In the near term, I would expect that things work fine if you create a distinct client per thread, which is recommended by the SDK docs and therefore probably ought to be recommended by funcx docs. They'll share underlying storage, but they'll refresh independently. I have some thoughts about how that might go wrong, but they're mostly theoretical.

You can manually trigger refreshes by reaching into a client's authorizer object, but I'd put that down as "dis-recommended". I can explain more if you want to do it in order to test behaviors; just let me know.

Good to know. I'll revise my tooling to create a new client for the new process.

Shall I leave this issue open as a reminder to update the documentation?

Since I'm no longer actively involved in the project it's not really mine to say, but I would leave it open as a doc issue.

The globus-sdk docs cover this in a tiny note in an easy to miss place, but it means that the information is recorded somewhere. I'd suggest the same basic attitude here: funcx maintainers ought not to worry too much about making sure the relevant documentation is easily discoverable, but it should still exist.

I'm actually a little concerned the "multiple threads" thing is not my doing. I use multiprocessing and only operate on the FuncX client on a single thread from each process. Does that still sound problematic?

Also, looking at the stack trace, the FuncXExecutor is multithreaded. Could the problem be originating from FuncX?

Could the problem be originating from FuncX?

It could be -- and I think it is (more detail below). It most likely means that the behavior has been unsafe for some time, but the sqlite library is the first thing to explicitly notice it and force a failure.

Multiprocess usage should be generally safe -- once you've forked, the whole memory space is effectively copied into new objects. That eliminates concerns about threadsafety.
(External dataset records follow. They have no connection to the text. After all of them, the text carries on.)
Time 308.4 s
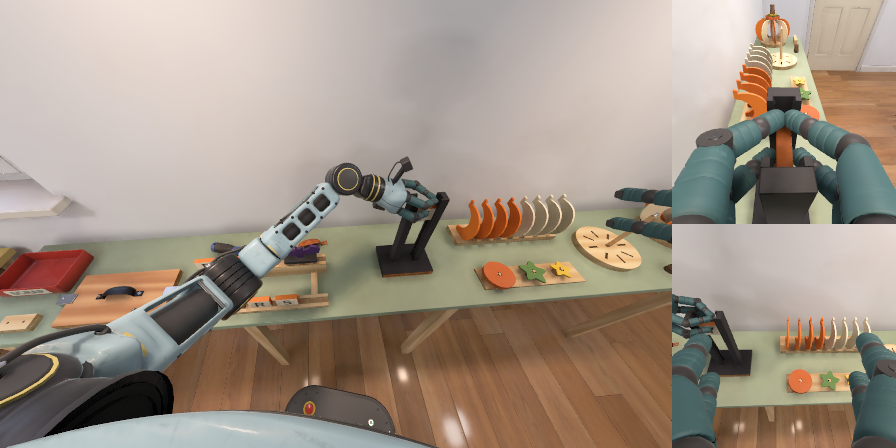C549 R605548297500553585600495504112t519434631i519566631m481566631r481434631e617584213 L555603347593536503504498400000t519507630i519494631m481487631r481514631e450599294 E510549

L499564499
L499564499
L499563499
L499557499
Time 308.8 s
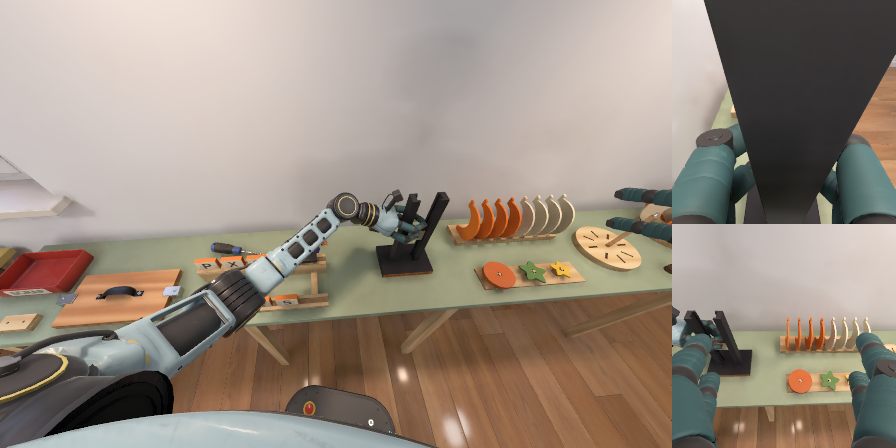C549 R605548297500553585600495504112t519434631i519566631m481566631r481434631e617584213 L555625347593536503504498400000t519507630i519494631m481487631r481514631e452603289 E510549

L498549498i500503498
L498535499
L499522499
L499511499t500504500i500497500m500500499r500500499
Looking at the trace more carefully, it appears that this is coming from the background threading done in the executor to handle async websockets client code. These lines in particular stand out as "model breaking" for the globus-sdk:

  File "/lus/theta-fs0/projects/CSC249ADCD08/edw/env/lib/python3.8/site-packages/funcx/sdk/asynchronous/ws_polling_task.py", line 104, in init_ws
    headers = [self.get_auth_header()]
  File "/lus/theta-fs0/projects/CSC249ADCD08/edw/env/lib/python3.8/site-packages/funcx/sdk/asynchronous/ws_polling_task.py", line 286, in get_auth_header
    authz_value = self.funcx_client.web_client.authorizer.get_authorization_header()

The authorizer object can be used in this way, but it's well outside of the SDK's target/supported use-cases.
In this particular case, it seems that a client and authorizer from another thread are being used, which runs into the failure.

I'm surprised at first that this isn't happening more often. My guess, which I haven't investigated yet, is that this codepath only fires in a bad way if the refresh is actually triggered from the background thread. If the thread where the client was created has already refreshed the tokens on that authorizer, it probably works fine.

Could we solve this by putting locks over the dangerous funcx_client interactions? Or, should we assume any interaction with the Globus SDK is not threadsafe and make a thread-local clone?